The Nest: l’amplesso del cinema horror italiano
In una grande tenuta di campagna una ricca famiglia si è isolata dal mondo esterno, coltivando i propri interessi e soprattutto crescendo con riguardo il piccolo Samuel (Justin Korovkin), una ragazzino costretto sulla sedia a rotelle a causa di un incidente automobilistico con il padre che si deduce sia deceduto in quest’ultimo.
Tutto sembra proseguire come di consueto nella vita del giovane, finché non arriveranno alla tenuta un vecchio signore accompagnato da una giovane ragazza, la quale accenderà l’interesse di Samuel per ciò che si trova al di fuori dei confini di casa sua.
Sembrerebbe essere stato un fulmine a ciel sereno l’arrivo di “The Nest – Il Nido” nelle sale italiane, film scritto e diretto dal regista barese Roberto De Feo, arrivando a suscitare notevole scalpore tra gli appassionati, creando critiche discordanti ed ad un incasso notevole per il tipo di cinema proposto.
Di fatto “The Nest” è risultato essere il miglior film d’esordio italiano per il genere horror al box office, riuscendo ad attirare l’interesse delle produzioni americane che sono già all’opera per farne un remake.
Mica male.
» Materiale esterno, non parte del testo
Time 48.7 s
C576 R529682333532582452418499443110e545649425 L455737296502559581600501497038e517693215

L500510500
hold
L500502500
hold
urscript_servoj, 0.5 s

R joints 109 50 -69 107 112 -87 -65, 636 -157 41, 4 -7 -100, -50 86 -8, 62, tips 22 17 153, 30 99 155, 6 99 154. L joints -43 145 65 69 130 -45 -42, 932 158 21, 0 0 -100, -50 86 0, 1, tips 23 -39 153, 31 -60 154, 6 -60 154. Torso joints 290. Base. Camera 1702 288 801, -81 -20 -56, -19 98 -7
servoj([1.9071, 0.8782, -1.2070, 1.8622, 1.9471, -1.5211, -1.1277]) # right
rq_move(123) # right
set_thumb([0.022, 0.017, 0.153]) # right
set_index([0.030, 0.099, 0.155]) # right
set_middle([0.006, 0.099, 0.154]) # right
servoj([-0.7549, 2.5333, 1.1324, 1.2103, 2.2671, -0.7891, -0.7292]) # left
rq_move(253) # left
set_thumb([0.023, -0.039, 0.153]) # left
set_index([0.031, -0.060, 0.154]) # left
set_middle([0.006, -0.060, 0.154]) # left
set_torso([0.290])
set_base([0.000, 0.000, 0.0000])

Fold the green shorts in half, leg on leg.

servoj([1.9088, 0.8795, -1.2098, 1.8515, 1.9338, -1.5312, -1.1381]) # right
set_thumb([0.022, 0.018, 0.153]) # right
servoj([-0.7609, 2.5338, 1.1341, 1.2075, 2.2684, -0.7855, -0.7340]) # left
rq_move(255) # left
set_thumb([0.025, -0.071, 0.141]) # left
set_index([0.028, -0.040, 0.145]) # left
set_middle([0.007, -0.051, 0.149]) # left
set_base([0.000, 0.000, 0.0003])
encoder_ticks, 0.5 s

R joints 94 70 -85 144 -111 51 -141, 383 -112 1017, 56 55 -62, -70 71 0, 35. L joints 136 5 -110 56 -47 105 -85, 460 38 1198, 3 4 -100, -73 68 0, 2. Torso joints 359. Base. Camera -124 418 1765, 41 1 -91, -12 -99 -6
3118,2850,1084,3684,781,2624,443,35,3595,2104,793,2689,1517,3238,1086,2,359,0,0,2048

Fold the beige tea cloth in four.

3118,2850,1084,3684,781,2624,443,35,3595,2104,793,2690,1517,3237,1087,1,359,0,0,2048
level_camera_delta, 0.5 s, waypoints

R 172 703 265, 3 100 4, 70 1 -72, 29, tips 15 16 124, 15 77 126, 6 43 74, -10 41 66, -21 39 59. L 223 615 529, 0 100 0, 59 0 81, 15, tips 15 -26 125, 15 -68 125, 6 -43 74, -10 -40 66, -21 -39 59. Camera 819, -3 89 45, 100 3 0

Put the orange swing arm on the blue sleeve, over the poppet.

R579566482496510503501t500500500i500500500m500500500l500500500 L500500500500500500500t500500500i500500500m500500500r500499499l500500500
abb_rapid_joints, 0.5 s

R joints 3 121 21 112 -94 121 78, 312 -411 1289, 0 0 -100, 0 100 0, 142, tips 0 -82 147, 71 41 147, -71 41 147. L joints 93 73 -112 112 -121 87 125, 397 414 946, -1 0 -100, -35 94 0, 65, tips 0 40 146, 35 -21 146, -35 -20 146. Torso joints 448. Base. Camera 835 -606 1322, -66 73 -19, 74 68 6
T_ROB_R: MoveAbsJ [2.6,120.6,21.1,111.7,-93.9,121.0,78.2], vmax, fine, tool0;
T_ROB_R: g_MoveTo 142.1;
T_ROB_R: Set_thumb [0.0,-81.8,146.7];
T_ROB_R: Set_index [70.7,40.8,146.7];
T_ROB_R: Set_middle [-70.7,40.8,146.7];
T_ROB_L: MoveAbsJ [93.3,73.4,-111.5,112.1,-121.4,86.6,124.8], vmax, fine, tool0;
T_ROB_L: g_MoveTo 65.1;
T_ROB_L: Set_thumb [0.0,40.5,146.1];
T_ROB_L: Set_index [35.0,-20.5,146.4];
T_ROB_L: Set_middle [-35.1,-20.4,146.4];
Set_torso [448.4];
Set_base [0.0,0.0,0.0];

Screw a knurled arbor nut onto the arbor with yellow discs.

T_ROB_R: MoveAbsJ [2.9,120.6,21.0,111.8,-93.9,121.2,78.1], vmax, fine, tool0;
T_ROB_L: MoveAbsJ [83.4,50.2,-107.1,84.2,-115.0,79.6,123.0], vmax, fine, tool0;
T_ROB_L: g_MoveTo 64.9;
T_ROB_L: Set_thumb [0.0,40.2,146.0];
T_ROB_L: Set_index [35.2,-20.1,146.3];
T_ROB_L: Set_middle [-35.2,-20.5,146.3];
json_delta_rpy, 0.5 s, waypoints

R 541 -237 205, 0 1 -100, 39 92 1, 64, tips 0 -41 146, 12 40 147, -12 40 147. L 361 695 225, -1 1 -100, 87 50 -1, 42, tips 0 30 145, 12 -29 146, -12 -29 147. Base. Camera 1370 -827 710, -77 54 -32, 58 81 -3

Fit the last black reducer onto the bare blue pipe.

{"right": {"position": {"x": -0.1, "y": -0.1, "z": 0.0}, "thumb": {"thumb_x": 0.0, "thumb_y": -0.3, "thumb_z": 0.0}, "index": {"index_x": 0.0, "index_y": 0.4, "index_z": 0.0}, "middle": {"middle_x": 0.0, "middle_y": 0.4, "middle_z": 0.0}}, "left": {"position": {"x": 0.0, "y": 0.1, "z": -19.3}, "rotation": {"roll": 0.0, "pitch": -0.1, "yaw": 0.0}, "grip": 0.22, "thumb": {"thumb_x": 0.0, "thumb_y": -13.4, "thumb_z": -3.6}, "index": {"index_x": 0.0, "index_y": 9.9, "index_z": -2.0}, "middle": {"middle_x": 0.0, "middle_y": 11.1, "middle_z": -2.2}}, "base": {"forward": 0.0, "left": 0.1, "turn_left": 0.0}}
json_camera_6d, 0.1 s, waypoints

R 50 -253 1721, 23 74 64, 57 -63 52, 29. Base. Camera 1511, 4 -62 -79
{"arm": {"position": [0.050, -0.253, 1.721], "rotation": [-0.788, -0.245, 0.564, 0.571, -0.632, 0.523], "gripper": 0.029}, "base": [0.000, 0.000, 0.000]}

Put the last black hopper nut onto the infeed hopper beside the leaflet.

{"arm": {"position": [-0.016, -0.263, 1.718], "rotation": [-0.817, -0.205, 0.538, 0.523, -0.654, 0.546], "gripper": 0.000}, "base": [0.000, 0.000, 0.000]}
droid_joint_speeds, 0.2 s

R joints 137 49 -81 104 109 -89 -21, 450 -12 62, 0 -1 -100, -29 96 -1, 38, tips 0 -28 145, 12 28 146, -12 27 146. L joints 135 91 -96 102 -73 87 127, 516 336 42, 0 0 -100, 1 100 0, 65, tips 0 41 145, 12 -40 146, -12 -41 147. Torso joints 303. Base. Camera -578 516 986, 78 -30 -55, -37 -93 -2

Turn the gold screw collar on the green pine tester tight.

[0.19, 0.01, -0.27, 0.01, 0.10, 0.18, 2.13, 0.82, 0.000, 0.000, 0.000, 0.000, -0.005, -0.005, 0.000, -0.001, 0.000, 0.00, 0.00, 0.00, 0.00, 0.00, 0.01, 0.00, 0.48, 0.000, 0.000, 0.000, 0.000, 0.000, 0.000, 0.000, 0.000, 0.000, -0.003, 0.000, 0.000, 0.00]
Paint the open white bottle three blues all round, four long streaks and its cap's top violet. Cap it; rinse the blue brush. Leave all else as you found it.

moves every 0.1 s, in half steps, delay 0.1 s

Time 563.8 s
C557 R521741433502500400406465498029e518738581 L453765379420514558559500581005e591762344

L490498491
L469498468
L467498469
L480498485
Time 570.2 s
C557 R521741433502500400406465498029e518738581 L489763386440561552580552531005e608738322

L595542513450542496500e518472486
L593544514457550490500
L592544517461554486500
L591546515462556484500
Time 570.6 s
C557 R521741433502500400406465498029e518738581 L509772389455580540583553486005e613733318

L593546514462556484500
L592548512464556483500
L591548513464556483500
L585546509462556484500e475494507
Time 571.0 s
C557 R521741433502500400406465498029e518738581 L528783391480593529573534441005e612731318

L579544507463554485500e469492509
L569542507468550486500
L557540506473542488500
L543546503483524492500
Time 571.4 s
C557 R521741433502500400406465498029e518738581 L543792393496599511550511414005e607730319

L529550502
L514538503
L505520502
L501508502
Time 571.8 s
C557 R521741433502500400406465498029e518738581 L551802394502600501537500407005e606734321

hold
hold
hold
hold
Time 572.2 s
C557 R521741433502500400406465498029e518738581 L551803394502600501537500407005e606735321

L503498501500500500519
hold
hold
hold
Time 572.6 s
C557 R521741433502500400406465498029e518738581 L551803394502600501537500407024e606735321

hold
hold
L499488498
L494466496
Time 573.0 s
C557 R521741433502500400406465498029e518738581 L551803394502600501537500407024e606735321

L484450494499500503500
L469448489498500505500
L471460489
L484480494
Eppure nel cinema nostrano si preannunciava già un grande ritorno del genere horror, con titoli freschi come “The End? L’inferno fuori” di Daniele Misischia o “Il signor Diavolo” di Pupi Avati, oltre a tutte le altre produzioni indipendenti e underground che da anni stanno lavorando con passione e dedizione per prendersi un piccolo spazio all’interno della cinematografia nostrana tributaria del genere horror. Tra quelli visti di recente, menziono “Stomach” di Alex Visani, che vi consiglio caldamente di recuperare.
Con “The Nest” possiamo constatare una decisa ripresa del cinema horror italiano, soprattutto sotto l’ottica di un respiro più internazionale e “The Nest” è un film che ha tutte le carte in regola per essere esportato e riconosciuto come opera di pregio.
Roberto De Feo confeziona un film grottesco attraverso una regia lenta ed una fotografia cupa e cristallina che esalta l’angoscia, la paura, la violenza dei suoi personaggi e fa sì che la narrazione scorra senza intoppi, se non con qualche leggero errore in fase di montaggio. Inoltre la storia si permette di soffermarsi su lievi momenti di tenerezza che svelano il lato più dolce e drammatico del nostro giovane protagonista e di chi gli sta vicino.
Ma la vera figura preponderante all’interno della narrazione è quella di Elena, la madre di Samuel, interpretata in modo eccezionale da Francesca Cavallin. Una madre autoritaria, come poteva essere Margaret White in “Carrie – Lo sguardo di Satana”, ma che giungerà ad un risvolto meravigliosamente celato nel finale della storia dovuto ad un improvviso cambiamento nella traccia narrativa che rivelerà le ragioni del suo comportamento nei confronti del figlio e di tutti coloro che vivono all’interno della tenuta.
Un film splendido, scritto e diretto in un modo incredibile che nutre i suoi riferimenti ad opere meravigliose come “The Village” di M. Night Shyamalan o “The Others” di Alejandro Amenábar, ma che riesce a riscoprire una visione sinuosa del cinema italiano che non si sofferma su un certo tipo di cinema più farsesco, ma lavora su più aspetti mostrando la paura di ciò che il mondo è diventato e il risultato ottenuto è decisamente qualcosa che merita attenzione.